One in five manufacturing staff involved in cybersecurity incident


One in five staff in the manufacturing industry admit to having been involved in a security breach or loss of sensitive company data, according to a recent survey conducted by Impero Software, provider of software solutions helping people work, learn and connect safely online.
The research, which saw 400 manufacturing employees asked about their cybersecurity behaviours and experiences, found that more than a quarter (28%) lack the confidence to recognise and report cybersecurity threats at work, while a further three in ten (30%) want their employers to improve the quality of cybersecurity training. Forty percent would also consider resigning if their company was involved in a major security incident.

This is significant given that over half (51%) access company systems and data on their personal devices, on average, three times a week. Amongst this group, a further 24% report that their organisation does not enforce a strict security policy for personal devices – or simply does not have such a policy to begin with. An average manufacturing professional will access company data four times a week, employee data three times a week, and customer data twice a week. 
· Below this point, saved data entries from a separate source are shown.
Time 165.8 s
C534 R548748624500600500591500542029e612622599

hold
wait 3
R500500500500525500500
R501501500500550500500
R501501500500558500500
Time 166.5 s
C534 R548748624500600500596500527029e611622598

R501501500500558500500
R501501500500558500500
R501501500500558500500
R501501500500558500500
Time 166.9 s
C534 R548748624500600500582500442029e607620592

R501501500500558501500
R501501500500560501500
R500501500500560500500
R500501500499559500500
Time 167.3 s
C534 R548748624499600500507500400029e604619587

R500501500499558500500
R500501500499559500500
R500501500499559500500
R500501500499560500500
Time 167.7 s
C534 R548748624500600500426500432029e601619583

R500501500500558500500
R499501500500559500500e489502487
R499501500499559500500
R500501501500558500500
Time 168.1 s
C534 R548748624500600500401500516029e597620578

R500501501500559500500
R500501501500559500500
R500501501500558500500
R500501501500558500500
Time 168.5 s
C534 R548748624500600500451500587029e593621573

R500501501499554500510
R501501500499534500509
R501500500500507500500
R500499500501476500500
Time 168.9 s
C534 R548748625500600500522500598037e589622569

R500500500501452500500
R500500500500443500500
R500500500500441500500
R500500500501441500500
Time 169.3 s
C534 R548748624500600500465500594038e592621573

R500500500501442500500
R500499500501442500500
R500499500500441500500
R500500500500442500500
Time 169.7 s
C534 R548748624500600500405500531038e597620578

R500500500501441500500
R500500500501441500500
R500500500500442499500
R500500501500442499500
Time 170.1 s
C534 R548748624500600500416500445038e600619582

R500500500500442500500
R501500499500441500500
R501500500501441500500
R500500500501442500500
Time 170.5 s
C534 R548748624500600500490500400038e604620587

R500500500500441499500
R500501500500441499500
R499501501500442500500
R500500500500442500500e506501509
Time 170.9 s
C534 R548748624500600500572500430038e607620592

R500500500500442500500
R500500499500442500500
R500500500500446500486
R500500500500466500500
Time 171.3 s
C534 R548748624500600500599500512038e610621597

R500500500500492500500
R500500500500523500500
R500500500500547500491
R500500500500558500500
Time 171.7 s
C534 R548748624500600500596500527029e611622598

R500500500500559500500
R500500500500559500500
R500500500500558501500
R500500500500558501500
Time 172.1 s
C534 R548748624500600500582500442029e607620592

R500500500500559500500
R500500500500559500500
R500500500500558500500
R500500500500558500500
The availability of cybersecurity infrastructure also shows room for improvement. Only around half of respondents reported having access to critical security tools such as secure remote access software (54%), virtual private networks (51%) and multi-factor authentication (41%). 
The potential impact on cybersecurity is substantial here, as Impero CEO Justin Reilly warns: “Although many think of manufacturing as more analogue-driven, this is simply not the case anymore. The modern manufacturing environment is underpinned by a complex and often diverse network of connected devices, from cloud-based data storage systems, to automated assembly solutions and, increasingly, AI and robotics. While important for the sector’s evolution, this proliferation of devices has made it especially vulnerable to malicious attacks. Without adequate training to help staff spot and react to cyber threats, or clear device security policies and tools in place, many manufacturers will be left exposed to significant risk.”